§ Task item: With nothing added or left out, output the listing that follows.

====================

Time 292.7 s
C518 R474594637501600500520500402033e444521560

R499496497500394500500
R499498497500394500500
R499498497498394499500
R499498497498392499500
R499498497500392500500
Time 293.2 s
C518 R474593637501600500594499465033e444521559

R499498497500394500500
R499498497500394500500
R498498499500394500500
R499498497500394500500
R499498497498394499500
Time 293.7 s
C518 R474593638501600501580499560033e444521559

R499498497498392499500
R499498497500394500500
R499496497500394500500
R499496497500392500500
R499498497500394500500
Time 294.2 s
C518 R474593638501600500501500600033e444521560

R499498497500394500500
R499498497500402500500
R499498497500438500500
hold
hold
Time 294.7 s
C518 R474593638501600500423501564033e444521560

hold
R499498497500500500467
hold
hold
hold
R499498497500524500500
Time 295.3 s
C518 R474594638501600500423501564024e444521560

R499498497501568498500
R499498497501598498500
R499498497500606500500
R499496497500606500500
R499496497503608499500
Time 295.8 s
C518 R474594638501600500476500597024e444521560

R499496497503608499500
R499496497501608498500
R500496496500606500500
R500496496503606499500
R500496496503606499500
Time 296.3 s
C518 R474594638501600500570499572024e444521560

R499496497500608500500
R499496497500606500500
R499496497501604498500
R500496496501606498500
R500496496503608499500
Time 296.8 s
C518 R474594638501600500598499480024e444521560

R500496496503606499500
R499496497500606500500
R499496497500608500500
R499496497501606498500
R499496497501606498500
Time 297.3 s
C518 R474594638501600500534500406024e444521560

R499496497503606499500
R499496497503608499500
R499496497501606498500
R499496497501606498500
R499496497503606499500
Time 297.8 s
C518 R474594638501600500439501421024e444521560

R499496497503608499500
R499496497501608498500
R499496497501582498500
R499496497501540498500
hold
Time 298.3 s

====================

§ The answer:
Time 292.7 s
C518 R474594637501600500520500402033e444521560

R499496497500394500500
R499498497500394500500
R499498497498394499500
R499498497498392499500
R499498497500392500500
Time 293.2 s
C518 R474593637501600500594499465033e444521559

R499498497500394500500
R499498497500394500500
R498498499500394500500
R499498497500394500500
R499498497498394499500
Time 293.7 s
C518 R474593638501600501580499560033e444521559

R499498497498392499500
R499498497500394500500
R499496497500394500500
R499496497500392500500
R499498497500394500500
Time 294.2 s
C518 R474593638501600500501500600033e444521560

R499498497500394500500
R499498497500402500500
R499498497500438500500
hold
hold
Time 294.7 s
C518 R474593638501600500423501564033e444521560

hold
R499498497500500500467
hold
hold
hold
R499498497500524500500
Time 295.3 s
C518 R474594638501600500423501564024e444521560

R499498497501568498500
R499498497501598498500
R499498497500606500500
R499496497500606500500
R499496497503608499500
Time 295.8 s
C518 R474594638501600500476500597024e444521560

R499496497503608499500
R499496497501608498500
R500496496500606500500
R500496496503606499500
R500496496503606499500
Time 296.3 s
C518 R474594638501600500570499572024e444521560

R499496497500608500500
R499496497500606500500
R499496497501604498500
R500496496501606498500
R500496496503608499500
Time 296.8 s
C518 R474594638501600500598499480024e444521560

R500496496503606499500
R499496497500606500500
R499496497500608500500
R499496497501606498500
R499496497501606498500
Time 297.3 s
C518 R474594638501600500534500406024e444521560

R499496497503606499500
R499496497503608499500
R499496497501606498500
R499496497501606498500
R499496497503606499500
Time 297.8 s
C518 R474594638501600500439501421024e444521560

R499496497503608499500
R499496497501608498500
R499496497501582498500
R499496497501540498500
hold
Time 298.3 s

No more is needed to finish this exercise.